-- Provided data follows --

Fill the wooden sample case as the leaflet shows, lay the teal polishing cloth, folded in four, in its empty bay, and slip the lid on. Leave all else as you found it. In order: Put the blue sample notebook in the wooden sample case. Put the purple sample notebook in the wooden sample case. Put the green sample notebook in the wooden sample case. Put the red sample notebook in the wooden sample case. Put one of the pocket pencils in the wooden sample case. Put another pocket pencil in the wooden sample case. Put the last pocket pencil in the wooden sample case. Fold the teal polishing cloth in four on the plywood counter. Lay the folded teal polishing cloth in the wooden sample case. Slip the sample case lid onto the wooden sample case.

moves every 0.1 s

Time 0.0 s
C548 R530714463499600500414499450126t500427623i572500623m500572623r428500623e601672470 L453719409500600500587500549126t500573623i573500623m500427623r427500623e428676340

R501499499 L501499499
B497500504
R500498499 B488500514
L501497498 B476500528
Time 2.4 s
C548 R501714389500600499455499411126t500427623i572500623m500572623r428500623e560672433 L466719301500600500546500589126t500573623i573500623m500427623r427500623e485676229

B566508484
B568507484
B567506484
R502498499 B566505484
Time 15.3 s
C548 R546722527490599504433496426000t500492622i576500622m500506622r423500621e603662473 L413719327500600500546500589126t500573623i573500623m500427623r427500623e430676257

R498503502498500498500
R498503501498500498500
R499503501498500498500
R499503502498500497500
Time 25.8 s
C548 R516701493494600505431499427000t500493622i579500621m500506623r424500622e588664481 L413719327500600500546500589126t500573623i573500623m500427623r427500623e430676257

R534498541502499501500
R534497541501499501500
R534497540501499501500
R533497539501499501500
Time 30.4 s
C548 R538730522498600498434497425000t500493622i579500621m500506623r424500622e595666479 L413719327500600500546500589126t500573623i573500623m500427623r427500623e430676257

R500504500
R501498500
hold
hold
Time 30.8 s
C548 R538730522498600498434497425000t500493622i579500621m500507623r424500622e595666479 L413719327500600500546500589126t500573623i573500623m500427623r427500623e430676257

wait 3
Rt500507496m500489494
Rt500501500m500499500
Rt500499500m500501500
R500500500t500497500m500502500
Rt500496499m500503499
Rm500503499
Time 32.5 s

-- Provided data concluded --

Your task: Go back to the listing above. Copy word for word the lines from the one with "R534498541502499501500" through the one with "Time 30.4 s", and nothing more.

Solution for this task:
R534498541502499501500
R534497541501499501500
R534497540501499501500
R533497539501499501500
Time 30.4 s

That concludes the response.